>RE::VISION CRM

Python데이터분석

py EDA practice

YONG_X 2019. 10. 29. 07:00

[실습]

Credit Card Default Prediction 데이터 셋을 사용하여 

dfcr01 = pd.read_csv(dataPath + 'UCI_credit_card.csv')


Column Descriptions :: 

ID: ID of each client

LIMIT_BAL: Amount of given credit in NT dollars (includes individual and family/supplementary credit

SEX: Gender (1=male, 2=female)

EDUCATION: (1=graduate school, 2=university, 3=high school, 4=others, 5=unknown, 6=unknown)

MARRIAGE: Marital status (1=married, 2=single, 3=others)

AGE: Age in years

PAY_0: Repayment status in September, 2005 (-1=pay duly, 1=payment delay for one month, 2=payment delay for two months, ... 8=payment delay for eight months, 9=payment delay for nine months and above)

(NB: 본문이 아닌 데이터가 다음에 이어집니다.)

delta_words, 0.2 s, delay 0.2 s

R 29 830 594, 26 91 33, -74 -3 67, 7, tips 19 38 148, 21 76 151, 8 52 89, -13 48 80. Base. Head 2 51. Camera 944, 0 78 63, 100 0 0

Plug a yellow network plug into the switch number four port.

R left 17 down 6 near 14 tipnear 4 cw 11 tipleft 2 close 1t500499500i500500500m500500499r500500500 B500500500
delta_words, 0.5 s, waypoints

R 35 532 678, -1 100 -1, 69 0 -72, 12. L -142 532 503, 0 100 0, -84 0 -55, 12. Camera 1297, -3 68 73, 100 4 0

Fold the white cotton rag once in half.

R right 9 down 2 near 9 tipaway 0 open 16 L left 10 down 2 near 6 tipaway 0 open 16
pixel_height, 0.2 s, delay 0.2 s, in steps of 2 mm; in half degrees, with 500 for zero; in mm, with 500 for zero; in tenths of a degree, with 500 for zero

PAY_2: Repayment status in August, 2005 (scale same as above)

PAY_3: Repayment status in July, 2005 (scale same as above)

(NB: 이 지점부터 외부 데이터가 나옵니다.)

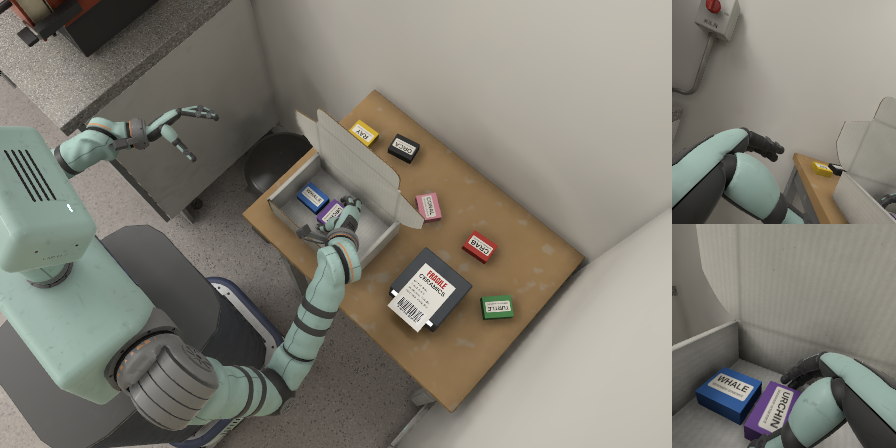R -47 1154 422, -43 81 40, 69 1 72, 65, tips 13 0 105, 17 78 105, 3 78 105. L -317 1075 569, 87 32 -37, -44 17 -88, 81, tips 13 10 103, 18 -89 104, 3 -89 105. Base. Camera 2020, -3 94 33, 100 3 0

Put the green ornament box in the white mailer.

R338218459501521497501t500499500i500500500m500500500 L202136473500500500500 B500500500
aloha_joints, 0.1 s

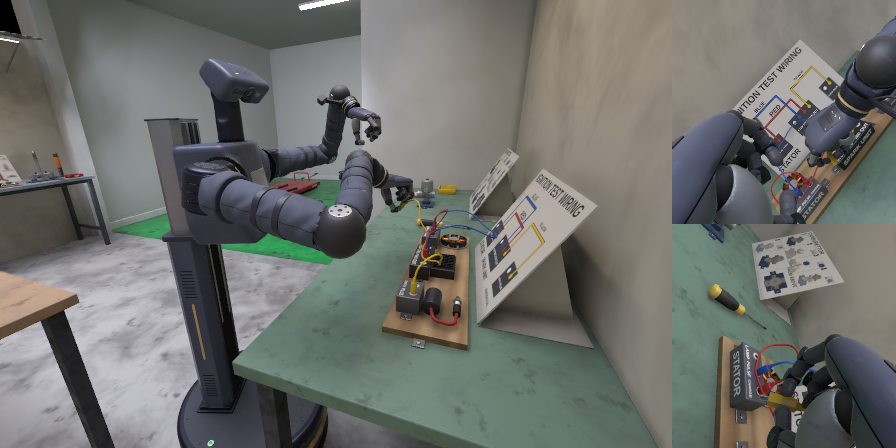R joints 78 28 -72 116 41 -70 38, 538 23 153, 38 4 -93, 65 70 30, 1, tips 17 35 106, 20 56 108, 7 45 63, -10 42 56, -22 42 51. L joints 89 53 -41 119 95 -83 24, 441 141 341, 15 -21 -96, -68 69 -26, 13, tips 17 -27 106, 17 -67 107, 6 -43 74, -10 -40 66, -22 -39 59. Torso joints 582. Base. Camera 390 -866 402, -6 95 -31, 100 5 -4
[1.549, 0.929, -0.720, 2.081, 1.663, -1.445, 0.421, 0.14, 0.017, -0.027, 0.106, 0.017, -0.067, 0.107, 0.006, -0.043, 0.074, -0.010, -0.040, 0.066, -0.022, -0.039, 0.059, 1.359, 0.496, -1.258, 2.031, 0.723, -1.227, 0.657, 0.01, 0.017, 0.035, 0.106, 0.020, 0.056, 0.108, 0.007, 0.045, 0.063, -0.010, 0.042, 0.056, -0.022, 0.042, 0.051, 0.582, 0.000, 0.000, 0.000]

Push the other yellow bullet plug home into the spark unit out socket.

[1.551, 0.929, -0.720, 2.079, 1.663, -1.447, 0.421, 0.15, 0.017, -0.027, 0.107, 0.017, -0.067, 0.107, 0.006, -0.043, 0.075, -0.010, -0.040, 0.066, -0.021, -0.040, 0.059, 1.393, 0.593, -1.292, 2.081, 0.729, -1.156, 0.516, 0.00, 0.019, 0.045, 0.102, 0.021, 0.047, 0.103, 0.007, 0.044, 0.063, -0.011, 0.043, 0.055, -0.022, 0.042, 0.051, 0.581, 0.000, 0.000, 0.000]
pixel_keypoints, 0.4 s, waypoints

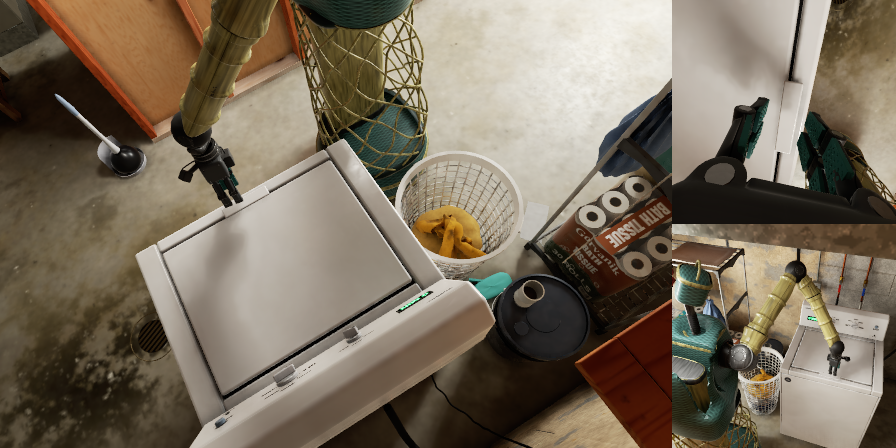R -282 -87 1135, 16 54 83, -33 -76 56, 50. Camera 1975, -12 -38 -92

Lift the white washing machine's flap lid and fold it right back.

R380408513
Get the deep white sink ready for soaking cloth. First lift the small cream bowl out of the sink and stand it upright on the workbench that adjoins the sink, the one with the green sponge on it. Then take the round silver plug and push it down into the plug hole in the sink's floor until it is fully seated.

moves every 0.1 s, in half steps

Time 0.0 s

PAY_4: Repayment status in June, 2005 (scale same as above)

PAY_5: Repayment status in May, 2005 (scale same as above)

PAY_6: Repayment status in April, 2005 (scale same as above)

BILL_AMT1: Amount of bill statement in September, 2005 (NT dollar)

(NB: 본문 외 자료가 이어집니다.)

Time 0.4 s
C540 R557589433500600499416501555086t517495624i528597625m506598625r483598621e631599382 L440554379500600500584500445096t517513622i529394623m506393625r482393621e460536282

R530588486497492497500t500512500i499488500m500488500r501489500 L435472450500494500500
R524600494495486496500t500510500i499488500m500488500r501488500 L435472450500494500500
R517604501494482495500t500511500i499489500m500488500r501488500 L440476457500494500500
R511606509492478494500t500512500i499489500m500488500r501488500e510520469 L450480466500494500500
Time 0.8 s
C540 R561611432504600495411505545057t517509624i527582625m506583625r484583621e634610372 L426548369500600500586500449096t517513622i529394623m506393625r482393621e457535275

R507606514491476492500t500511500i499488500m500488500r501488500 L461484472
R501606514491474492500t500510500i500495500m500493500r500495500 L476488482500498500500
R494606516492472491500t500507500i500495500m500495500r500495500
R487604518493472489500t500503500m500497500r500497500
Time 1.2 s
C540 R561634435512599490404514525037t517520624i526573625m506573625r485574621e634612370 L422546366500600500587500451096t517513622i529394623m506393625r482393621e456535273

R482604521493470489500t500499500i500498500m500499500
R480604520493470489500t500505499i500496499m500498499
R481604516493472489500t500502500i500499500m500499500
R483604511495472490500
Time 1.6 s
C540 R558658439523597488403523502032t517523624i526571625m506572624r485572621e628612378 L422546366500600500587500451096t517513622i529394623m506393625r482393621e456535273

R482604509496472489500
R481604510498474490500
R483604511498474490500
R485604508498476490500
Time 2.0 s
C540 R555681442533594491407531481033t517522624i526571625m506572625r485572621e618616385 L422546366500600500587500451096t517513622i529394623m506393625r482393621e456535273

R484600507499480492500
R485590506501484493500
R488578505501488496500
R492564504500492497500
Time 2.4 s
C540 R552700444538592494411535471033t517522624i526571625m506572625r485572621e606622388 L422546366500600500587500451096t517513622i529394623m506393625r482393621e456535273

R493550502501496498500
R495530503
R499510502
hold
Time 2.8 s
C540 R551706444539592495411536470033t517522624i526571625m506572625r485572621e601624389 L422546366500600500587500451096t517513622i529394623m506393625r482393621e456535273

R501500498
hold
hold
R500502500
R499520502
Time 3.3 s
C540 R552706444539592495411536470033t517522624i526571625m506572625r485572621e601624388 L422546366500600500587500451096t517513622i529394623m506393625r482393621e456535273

BILL_AMT2: Amount of bill statement in August, 2005 (NT dollar)

BILL_AMT3: Amount of bill statement in July, 2005 (NT dollar)

BILL_AMT4: Amount of bill statement in June, 2005 (NT dollar)

BILL_AMT5: Amount of bill statement in May, 2005 (NT dollar)

BILL_AMT6: Amount of bill statement in April, 2005 (NT dollar)

PAY_AMT1: Amount of previous payment in September, 2005 (NT dollar)

PAY_AMT2: Amount of previous payment in August, 2005 (NT dollar)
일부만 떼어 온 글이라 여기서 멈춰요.